Support for more model and data types

There are some model and observation types that are not (fully) supported by ESMValTool yet. Adding or extending support for these would allow more users to take advantage of the Earth system analyses that ESMValTool already facilitates.

  • Improved support for regional domains and models (e.g. CORDEX)
  • Improved support for special irregular grids used in ocean models (e.g. the global tripolar grids of the NEMO & MOM ocean models)
  • Improved support for point measurements (ground-based station data) or aircraft data
  • Support for evaluation of standalone simulations of component models (e.g. land-only and ocean-only simulations)

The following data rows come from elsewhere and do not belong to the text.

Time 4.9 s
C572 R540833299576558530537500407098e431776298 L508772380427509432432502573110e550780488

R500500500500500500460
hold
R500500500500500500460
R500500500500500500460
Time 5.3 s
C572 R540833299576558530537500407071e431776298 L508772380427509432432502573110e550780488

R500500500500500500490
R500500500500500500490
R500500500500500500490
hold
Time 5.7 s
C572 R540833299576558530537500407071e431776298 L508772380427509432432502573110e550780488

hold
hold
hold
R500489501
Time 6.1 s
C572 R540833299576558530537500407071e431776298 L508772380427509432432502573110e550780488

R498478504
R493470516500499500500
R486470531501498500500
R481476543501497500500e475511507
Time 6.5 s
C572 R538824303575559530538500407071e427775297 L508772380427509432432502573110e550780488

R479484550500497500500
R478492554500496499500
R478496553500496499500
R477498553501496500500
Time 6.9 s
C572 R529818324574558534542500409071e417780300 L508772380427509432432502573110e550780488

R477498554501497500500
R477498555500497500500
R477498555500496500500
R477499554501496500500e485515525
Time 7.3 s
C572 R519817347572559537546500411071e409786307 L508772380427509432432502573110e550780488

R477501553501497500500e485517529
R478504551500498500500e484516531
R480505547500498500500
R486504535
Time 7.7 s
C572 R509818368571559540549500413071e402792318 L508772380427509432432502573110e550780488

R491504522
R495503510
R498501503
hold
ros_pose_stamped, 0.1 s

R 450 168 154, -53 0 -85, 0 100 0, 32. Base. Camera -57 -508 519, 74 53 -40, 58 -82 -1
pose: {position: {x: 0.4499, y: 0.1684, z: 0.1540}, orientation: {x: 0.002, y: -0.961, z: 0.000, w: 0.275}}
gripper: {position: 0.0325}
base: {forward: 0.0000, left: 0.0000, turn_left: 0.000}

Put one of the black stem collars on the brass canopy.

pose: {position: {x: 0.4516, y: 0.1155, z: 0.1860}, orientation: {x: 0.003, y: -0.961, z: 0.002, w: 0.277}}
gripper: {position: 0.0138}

Optimising exploitation of observations including observational uncertainties

Satellite data providing global and long-term coverage play an essential role for evaluating the increasingly complex and high-resolution climate models. For a full quantitative comparison between model data and satellite observations, effects of the incomplete spatial and temporal sampling, instrument characteristics and uncertainties in the measurements and in the retrievals have to be taken into account.

  • Development of a method to correct for the sampling bias of polar orbiting satellites as well as instrument and retrieval specific limitations for selected satellite products.
  • Development of a method to propagate pixel-wise uncertainty information provided by selected satellite datasets to the temporal and spatial scales relevant for climate model evaluation.
  • Implementation of error propagation methods and corrections of satellite data into ESMValTool.
  • Enabling use of expanded uncertainty structures in observations.

Support for expansion for artificial intelligence methods in modelling and evaluation

  • Evaluation with emphasis on explainability or interpretability of the artificial intelligence / machine learning (AI/ML) algorithms used, including model components of Digital Twin systems.
  • Holistic evaluation that ensures the integrity of the physical system when data driven approaches are used in modelling.
  • Innovation in evaluation through AI methods for example through multidimensional analysis, emulators and causality investigation.
  • Building the ability to attribute performance when black-box ML methods are used for model development.